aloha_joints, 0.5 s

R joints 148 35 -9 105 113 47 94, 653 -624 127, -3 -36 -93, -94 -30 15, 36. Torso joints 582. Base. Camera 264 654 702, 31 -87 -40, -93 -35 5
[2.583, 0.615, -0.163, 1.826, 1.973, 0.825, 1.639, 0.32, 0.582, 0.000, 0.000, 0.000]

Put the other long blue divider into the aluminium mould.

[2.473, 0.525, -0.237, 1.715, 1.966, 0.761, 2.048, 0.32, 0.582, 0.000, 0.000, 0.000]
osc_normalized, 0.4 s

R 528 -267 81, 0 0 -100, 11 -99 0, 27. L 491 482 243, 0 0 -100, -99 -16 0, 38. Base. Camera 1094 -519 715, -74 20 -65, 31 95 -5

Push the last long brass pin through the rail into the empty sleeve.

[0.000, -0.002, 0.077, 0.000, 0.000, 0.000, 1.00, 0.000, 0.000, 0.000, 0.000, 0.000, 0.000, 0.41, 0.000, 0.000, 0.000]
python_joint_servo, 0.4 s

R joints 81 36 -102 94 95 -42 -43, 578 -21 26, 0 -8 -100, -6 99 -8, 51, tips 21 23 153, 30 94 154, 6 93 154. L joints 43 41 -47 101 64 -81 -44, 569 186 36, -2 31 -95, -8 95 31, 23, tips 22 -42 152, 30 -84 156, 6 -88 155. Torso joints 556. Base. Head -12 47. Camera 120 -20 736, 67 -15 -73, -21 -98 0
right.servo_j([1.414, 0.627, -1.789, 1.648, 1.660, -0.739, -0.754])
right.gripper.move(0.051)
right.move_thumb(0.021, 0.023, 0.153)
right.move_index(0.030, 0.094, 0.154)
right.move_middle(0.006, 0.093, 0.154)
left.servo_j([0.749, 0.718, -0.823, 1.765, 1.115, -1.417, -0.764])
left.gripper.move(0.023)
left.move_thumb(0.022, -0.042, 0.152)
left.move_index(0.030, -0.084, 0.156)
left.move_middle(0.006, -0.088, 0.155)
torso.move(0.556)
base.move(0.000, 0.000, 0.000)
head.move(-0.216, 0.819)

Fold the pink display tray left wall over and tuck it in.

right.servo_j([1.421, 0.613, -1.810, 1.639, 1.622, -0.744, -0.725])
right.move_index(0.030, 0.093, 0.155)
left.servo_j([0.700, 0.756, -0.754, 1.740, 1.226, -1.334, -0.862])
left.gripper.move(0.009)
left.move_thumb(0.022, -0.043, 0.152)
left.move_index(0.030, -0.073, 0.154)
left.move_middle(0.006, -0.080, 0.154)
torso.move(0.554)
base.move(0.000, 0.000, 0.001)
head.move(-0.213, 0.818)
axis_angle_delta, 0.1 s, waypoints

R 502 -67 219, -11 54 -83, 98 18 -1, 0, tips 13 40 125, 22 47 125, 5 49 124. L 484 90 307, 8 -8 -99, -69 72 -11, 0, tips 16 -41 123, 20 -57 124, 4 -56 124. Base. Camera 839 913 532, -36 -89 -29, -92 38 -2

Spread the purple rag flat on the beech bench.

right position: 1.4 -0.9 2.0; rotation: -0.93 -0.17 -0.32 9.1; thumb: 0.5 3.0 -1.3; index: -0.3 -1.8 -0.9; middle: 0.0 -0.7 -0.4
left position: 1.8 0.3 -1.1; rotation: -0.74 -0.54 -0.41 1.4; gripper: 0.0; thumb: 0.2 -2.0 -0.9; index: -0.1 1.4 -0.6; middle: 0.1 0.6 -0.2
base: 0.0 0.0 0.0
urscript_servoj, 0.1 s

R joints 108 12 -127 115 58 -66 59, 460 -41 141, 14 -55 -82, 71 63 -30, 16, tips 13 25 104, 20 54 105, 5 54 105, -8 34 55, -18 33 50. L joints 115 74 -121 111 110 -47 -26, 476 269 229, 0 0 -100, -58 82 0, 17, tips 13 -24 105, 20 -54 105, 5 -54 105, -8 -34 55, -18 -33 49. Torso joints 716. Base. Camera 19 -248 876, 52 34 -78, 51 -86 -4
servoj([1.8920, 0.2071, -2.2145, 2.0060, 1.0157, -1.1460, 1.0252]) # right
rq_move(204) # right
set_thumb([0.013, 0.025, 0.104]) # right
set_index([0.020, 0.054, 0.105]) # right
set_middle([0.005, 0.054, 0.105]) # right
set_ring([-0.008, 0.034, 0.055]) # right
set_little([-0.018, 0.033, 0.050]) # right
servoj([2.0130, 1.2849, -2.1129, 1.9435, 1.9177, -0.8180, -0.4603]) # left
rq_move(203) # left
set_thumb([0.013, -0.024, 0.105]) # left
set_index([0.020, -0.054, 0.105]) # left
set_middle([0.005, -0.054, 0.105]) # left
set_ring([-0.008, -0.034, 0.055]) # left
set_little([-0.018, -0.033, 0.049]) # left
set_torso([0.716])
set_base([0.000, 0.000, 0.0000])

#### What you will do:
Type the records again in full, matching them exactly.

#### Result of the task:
aloha_joints, 0.5 s

R joints 148 35 -9 105 113 47 94, 653 -624 127, -3 -36 -93, -94 -30 15, 36. Torso joints 582. Base. Camera 264 654 702, 31 -87 -40, -93 -35 5
[2.583, 0.615, -0.163, 1.826, 1.973, 0.825, 1.639, 0.32, 0.582, 0.000, 0.000, 0.000]

Put the other long blue divider into the aluminium mould.

[2.473, 0.525, -0.237, 1.715, 1.966, 0.761, 2.048, 0.32, 0.582, 0.000, 0.000, 0.000]
osc_normalized, 0.4 s

R 528 -267 81, 0 0 -100, 11 -99 0, 27. L 491 482 243, 0 0 -100, -99 -16 0, 38. Base. Camera 1094 -519 715, -74 20 -65, 31 95 -5

Push the last long brass pin through the rail into the empty sleeve.

[0.000, -0.002, 0.077, 0.000, 0.000, 0.000, 1.00, 0.000, 0.000, 0.000, 0.000, 0.000, 0.000, 0.41, 0.000, 0.000, 0.000]
python_joint_servo, 0.4 s

R joints 81 36 -102 94 95 -42 -43, 578 -21 26, 0 -8 -100, -6 99 -8, 51, tips 21 23 153, 30 94 154, 6 93 154. L joints 43 41 -47 101 64 -81 -44, 569 186 36, -2 31 -95, -8 95 31, 23, tips 22 -42 152, 30 -84 156, 6 -88 155. Torso joints 556. Base. Head -12 47. Camera 120 -20 736, 67 -15 -73, -21 -98 0
right.servo_j([1.414, 0.627, -1.789, 1.648, 1.660, -0.739, -0.754])
right.gripper.move(0.051)
right.move_thumb(0.021, 0.023, 0.153)
right.move_index(0.030, 0.094, 0.154)
right.move_middle(0.006, 0.093, 0.154)
left.servo_j([0.749, 0.718, -0.823, 1.765, 1.115, -1.417, -0.764])
left.gripper.move(0.023)
left.move_thumb(0.022, -0.042, 0.152)
left.move_index(0.030, -0.084, 0.156)
left.move_middle(0.006, -0.088, 0.155)
torso.move(0.556)
base.move(0.000, 0.000, 0.000)
head.move(-0.216, 0.819)

Fold the pink display tray left wall over and tuck it in.

right.servo_j([1.421, 0.613, -1.810, 1.639, 1.622, -0.744, -0.725])
right.move_index(0.030, 0.093, 0.155)
left.servo_j([0.700, 0.756, -0.754, 1.740, 1.226, -1.334, -0.862])
left.gripper.move(0.009)
left.move_thumb(0.022, -0.043, 0.152)
left.move_index(0.030, -0.073, 0.154)
left.move_middle(0.006, -0.080, 0.154)
torso.move(0.554)
base.move(0.000, 0.000, 0.001)
head.move(-0.213, 0.818)
axis_angle_delta, 0.1 s, waypoints

R 502 -67 219, -11 54 -83, 98 18 -1, 0, tips 13 40 125, 22 47 125, 5 49 124. L 484 90 307, 8 -8 -99, -69 72 -11, 0, tips 16 -41 123, 20 -57 124, 4 -56 124. Base. Camera 839 913 532, -36 -89 -29, -92 38 -2

Spread the purple rag flat on the beech bench.

right position: 1.4 -0.9 2.0; rotation: -0.93 -0.17 -0.32 9.1; thumb: 0.5 3.0 -1.3; index: -0.3 -1.8 -0.9; middle: 0.0 -0.7 -0.4
left position: 1.8 0.3 -1.1; rotation: -0.74 -0.54 -0.41 1.4; gripper: 0.0; thumb: 0.2 -2.0 -0.9; index: -0.1 1.4 -0.6; middle: 0.1 0.6 -0.2
base: 0.0 0.0 0.0
urscript_servoj, 0.1 s

R joints 108 12 -127 115 58 -66 59, 460 -41 141, 14 -55 -82, 71 63 -30, 16, tips 13 25 104, 20 54 105, 5 54 105, -8 34 55, -18 33 50. L joints 115 74 -121 111 110 -47 -26, 476 269 229, 0 0 -100, -58 82 0, 17, tips 13 -24 105, 20 -54 105, 5 -54 105, -8 -34 55, -18 -33 49. Torso joints 716. Base. Camera 19 -248 876, 52 34 -78, 51 -86 -4
servoj([1.8920, 0.2071, -2.2145, 2.0060, 1.0157, -1.1460, 1.0252]) # right
rq_move(204) # right
set_thumb([0.013, 0.025, 0.104]) # right
set_index([0.020, 0.054, 0.105]) # right
set_middle([0.005, 0.054, 0.105]) # right
set_ring([-0.008, 0.034, 0.055]) # right
set_little([-0.018, 0.033, 0.050]) # right
servoj([2.0130, 1.2849, -2.1129, 1.9435, 1.9177, -0.8180, -0.4603]) # left
rq_move(203) # left
set_thumb([0.013, -0.024, 0.105]) # left
set_index([0.020, -0.054, 0.105]) # left
set_middle([0.005, -0.054, 0.105]) # left
set_ring([-0.008, -0.034, 0.055]) # left
set_little([-0.018, -0.033, 0.049]) # left
set_torso([0.716])
set_base([0.000, 0.000, 0.0000])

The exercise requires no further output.